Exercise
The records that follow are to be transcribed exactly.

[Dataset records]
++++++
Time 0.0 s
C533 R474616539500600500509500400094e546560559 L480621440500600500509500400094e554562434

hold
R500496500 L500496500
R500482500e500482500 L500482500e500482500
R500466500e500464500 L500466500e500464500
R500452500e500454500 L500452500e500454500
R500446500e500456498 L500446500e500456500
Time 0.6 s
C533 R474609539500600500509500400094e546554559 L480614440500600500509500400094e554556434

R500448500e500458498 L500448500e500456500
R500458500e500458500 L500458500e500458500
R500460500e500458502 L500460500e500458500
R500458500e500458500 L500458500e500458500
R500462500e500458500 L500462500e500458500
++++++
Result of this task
Time 0.0 s
C533 R474616539500600500509500400094e546560559 L480621440500600500509500400094e554562434

hold
R500496500 L500496500
R500482500e500482500 L500482500e500482500
R500466500e500464500 L500466500e500464500
R500452500e500454500 L500452500e500454500
R500446500e500456498 L500446500e500456500
Time 0.6 s
C533 R474609539500600500509500400094e546554559 L480614440500600500509500400094e554556434

R500448500e500458498 L500448500e500456500
R500458500e500458500 L500458500e500458500
R500460500e500458502 L500460500e500458500
R500458500e500458500 L500458500e500458500
R500462500e500458500 L500462500e500458500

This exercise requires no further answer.